Consider Tim Ryan and the topsy-turvy reality of Ohio politics, where it would be nearly impossible for a Democrat to take the Senate slot if the Republicans had just chosen a less extreme election denier than political neophyte and Trump bootlicker J.D. Vance. Rep. Ryan has chosen a path that emphasizes his sanity and decency.
“You want culture wars? I’m not your guy,” he has said in the most pleasant tones. “People are tired of the insanity. “We’re Ohio. Ohio doesn’t do crazy.”
A widely viewed TV ad showcased him as Mr. Nice, a happy father, a loving husband—typical fare except delivered with a sense of humor (albeit a big cringeworthy) that made the point that he’s all about finding common ground and love over hate. “We have to stop the stupid fights…and be Americans first.”
And even though most of the polls still have him behind, they are within the margin of error. It’s a topic that makes clear that Mr. Nice is both an optimist—"This is going to be the upset of the night,” he said—and convinced that being human can be a winning strategy. While Ryan hasn’t shied away from going on the attack against Vance—telling voters Ohio “needs an ass kicker, not [a Trump] ass kisser—he also grounds his working class, “real guy” appeal with compassion.
“I acknowledge, which a lot of Democrats haven’t done, I acknowledge the pain that they’re going through,” Ryan told Politico. “I’m not telling them the fundamentals of the economy are good, I’m not telling them that wages are up. I’m telling them that I agree with them that it’s painful.”
Then there’s the curious case of John Fetterman, whose medical misfortune has revealed his humanity and courage, offering a stark contrast to the doctor from the family of Oz, who we have learned killed hundreds of dogs for medical experiments and we have seen does not hesitate to mock his opponent’s struggles from stroke. (So much for compassion.)

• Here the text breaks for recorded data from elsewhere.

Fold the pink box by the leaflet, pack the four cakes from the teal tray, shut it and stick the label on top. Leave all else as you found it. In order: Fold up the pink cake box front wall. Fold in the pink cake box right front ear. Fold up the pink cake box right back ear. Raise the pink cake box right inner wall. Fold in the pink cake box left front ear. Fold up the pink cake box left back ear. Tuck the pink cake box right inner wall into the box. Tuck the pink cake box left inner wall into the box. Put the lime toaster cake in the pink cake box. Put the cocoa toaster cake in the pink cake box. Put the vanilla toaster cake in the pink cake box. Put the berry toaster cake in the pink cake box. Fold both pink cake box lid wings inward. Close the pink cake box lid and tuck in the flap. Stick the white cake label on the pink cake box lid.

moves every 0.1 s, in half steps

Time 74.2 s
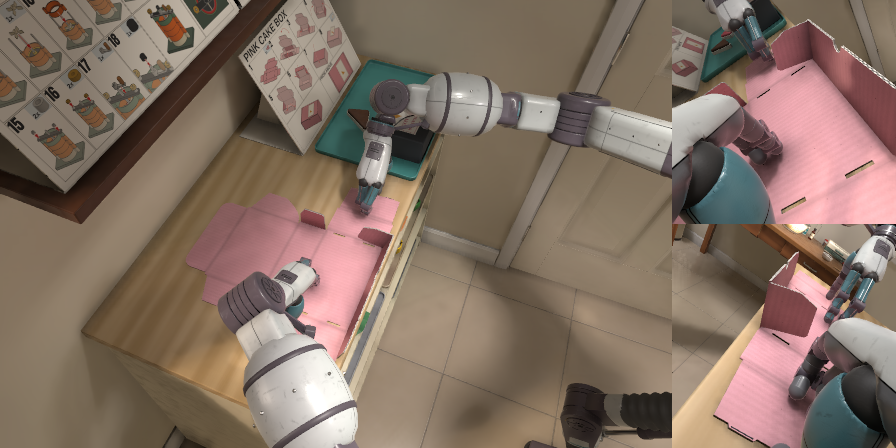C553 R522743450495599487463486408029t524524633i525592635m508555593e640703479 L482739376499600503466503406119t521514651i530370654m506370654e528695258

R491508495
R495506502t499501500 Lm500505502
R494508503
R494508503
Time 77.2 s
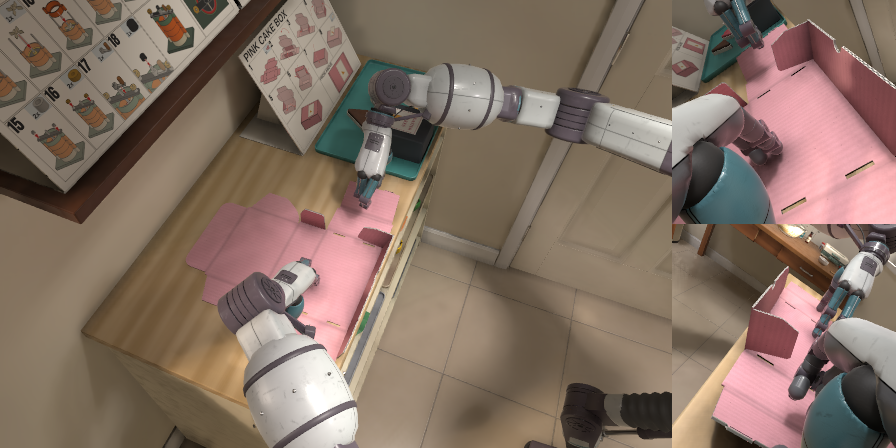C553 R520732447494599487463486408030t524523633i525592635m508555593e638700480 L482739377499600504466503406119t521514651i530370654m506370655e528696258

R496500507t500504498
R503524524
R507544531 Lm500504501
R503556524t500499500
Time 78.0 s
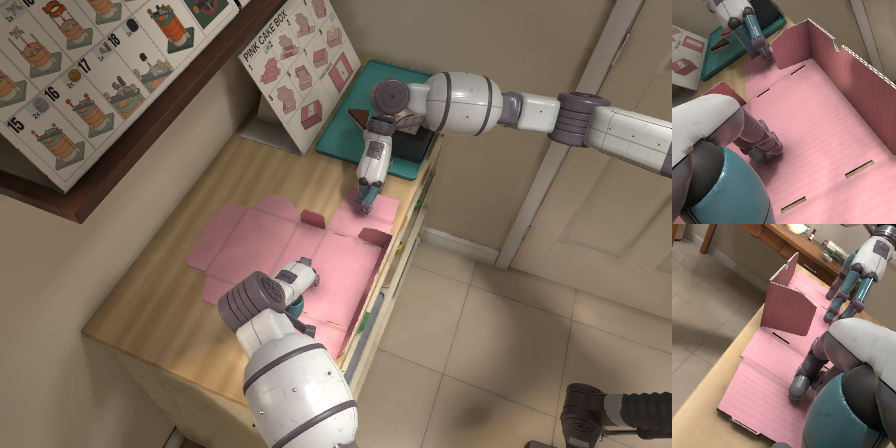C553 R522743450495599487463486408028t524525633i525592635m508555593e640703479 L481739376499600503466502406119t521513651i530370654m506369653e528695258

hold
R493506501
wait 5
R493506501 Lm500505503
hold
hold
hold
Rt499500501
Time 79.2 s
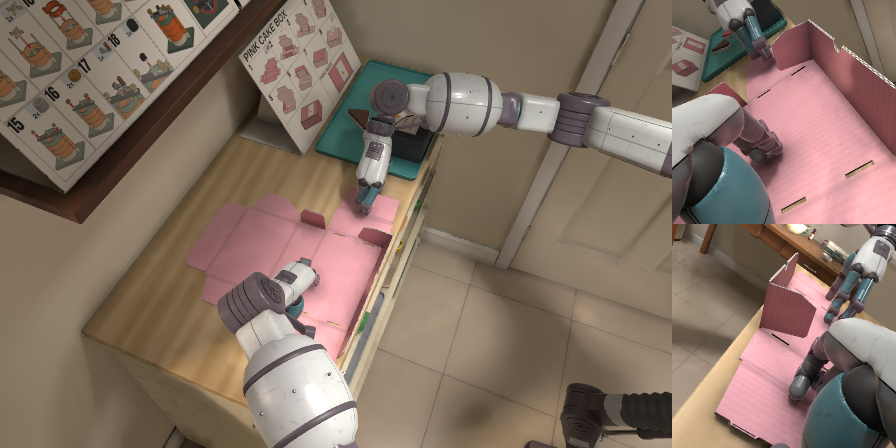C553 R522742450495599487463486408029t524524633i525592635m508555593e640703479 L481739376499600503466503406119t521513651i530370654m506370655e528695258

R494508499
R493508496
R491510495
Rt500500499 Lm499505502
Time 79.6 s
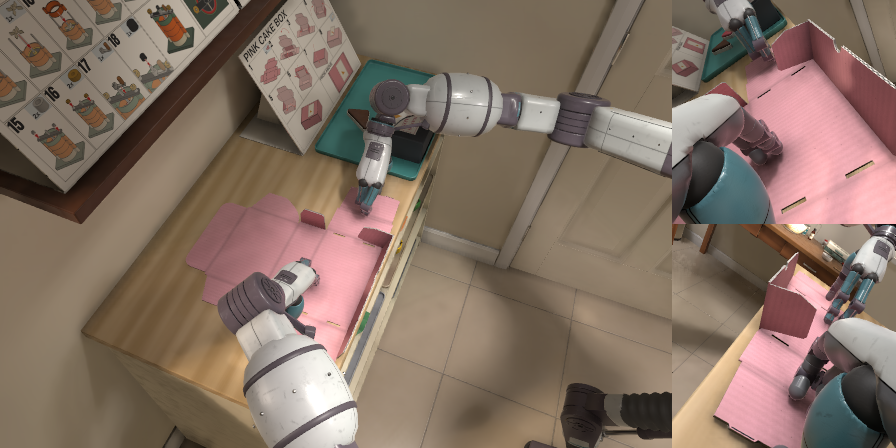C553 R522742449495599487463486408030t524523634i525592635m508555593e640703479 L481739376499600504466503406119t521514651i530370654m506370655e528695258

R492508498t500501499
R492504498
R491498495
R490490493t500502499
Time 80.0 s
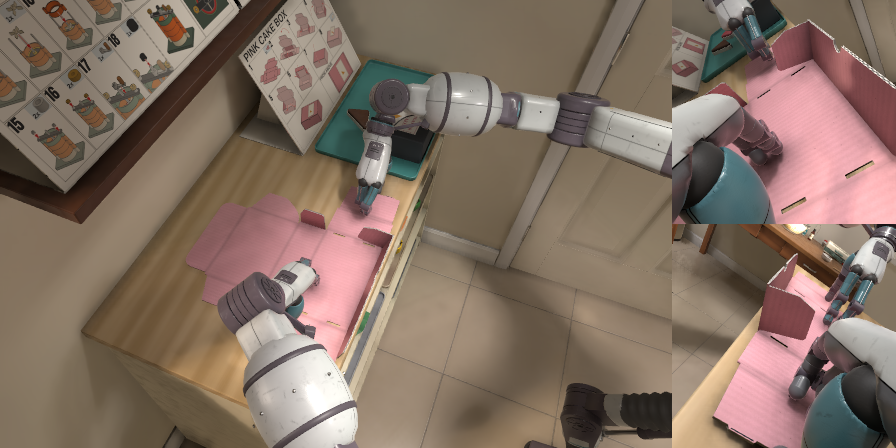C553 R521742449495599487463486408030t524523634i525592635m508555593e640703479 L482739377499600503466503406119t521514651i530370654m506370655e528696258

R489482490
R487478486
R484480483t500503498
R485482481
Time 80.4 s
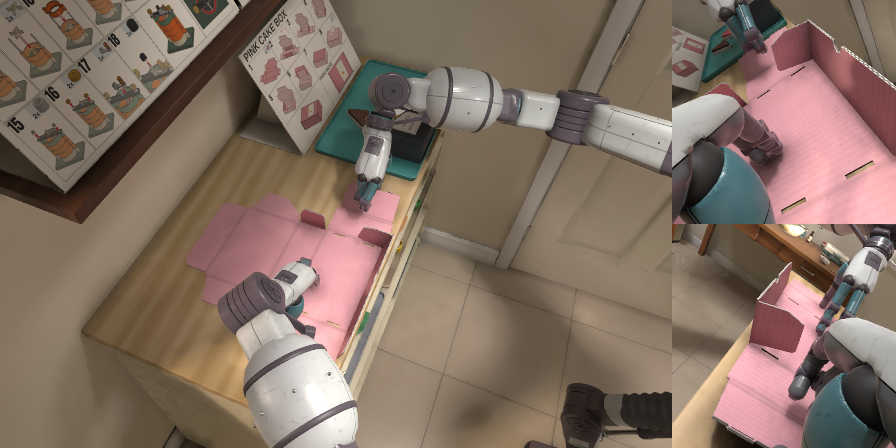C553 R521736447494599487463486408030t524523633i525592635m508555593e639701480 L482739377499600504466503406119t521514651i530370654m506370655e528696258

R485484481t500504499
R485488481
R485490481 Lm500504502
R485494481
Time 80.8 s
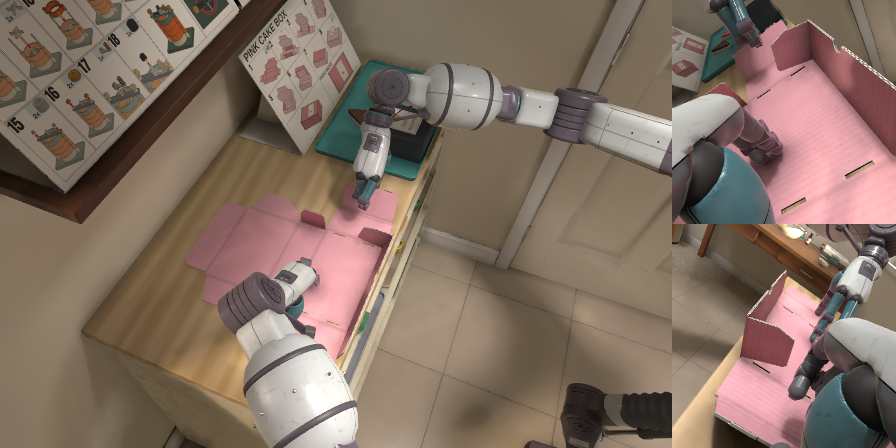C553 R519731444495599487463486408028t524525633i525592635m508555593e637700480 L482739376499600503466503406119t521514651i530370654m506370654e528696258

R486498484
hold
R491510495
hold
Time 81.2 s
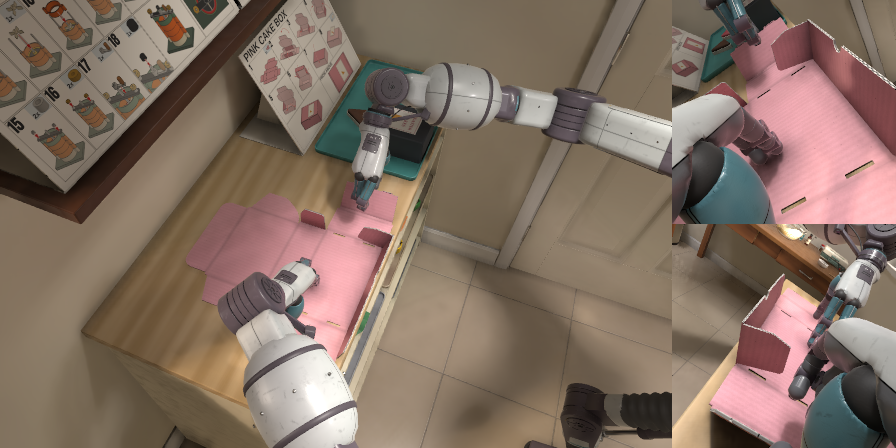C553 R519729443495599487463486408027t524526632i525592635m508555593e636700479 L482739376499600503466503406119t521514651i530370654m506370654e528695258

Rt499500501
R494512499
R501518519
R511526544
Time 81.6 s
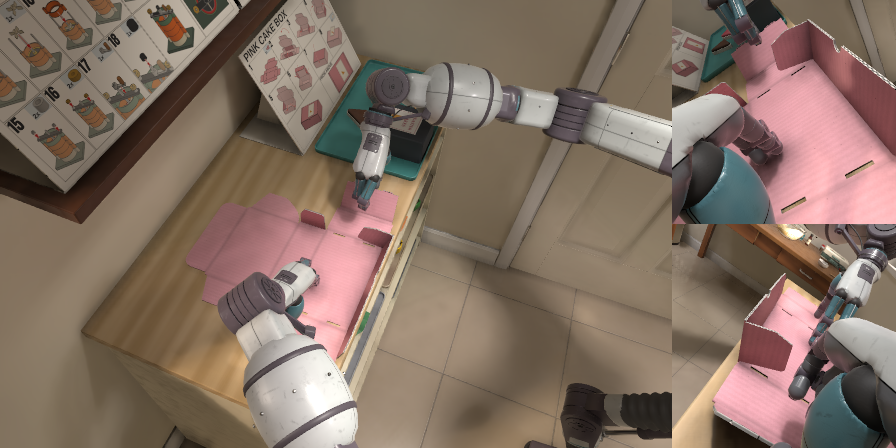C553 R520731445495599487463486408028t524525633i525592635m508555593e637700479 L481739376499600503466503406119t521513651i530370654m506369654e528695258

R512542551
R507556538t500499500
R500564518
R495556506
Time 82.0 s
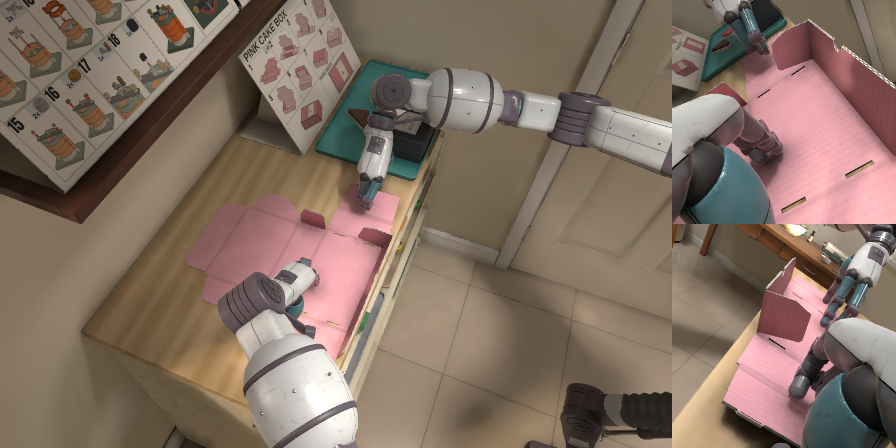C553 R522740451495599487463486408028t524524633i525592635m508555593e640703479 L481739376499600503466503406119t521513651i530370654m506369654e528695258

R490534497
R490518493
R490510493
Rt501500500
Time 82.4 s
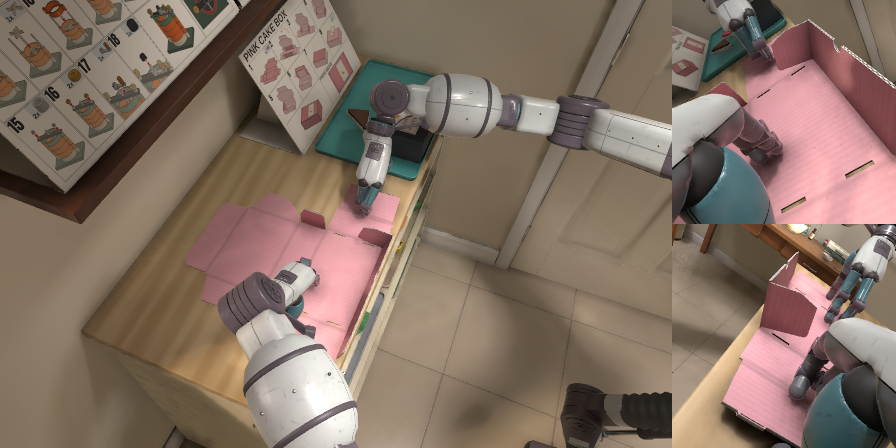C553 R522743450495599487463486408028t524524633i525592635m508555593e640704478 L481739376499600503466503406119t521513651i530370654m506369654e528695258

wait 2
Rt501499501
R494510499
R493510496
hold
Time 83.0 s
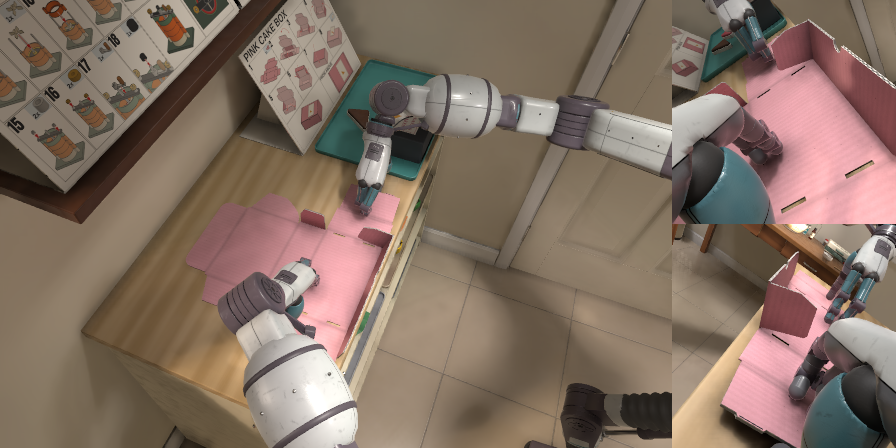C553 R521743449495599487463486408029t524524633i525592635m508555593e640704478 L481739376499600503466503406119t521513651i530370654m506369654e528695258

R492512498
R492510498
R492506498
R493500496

It was hard to doubt Fetterman’s compassion before: His right forearm is lined with nine tattoos documenting the violent deaths of residents of Braddock, the impoverished steel town where he served as mayor. But at six foot eight inches, this big, brooding hulk of a man could be misunderstood. These days, even though his battle to speak precisely as he works to overcome his stroke has raised doubts about the pace and potential of his recovery, the slick TV doctor with 10 houses offers a stark contrast. Fetterman addressed his stroke in their one and only TV debate, an event he could reasonably have chosen to skip:
It knocked me down, but I’m going to keep coming back up…This campaign is all about, to me, is about fighting for everyone in Pennsylvania that got knocked down, that needs to get back up, and fighting for all forgotten communities all across Pennsylvania that also got knocked down that needs to keep—to get back up.
These three races are about much more, of course, than not being defined by politics or being defined by basic humanity, decency and courage. The reality of inflation may convince many to ignore such characteristics and decide that the cost of gas and the price of groceries are the Democrats’ fault and matter more than women’s rights and the survival of democracy. The election of Trump in 2016 and the continuing success of Trumpism since 2020 raises serious doubts whether character matters the way that it once did in America.
But I’m looking forward to Tuesday night with the hope that Democrats will come out in droves and Americans can prove that they won’t turn power over to a party bent on lying and determined to prove that cruelty is a path to victory.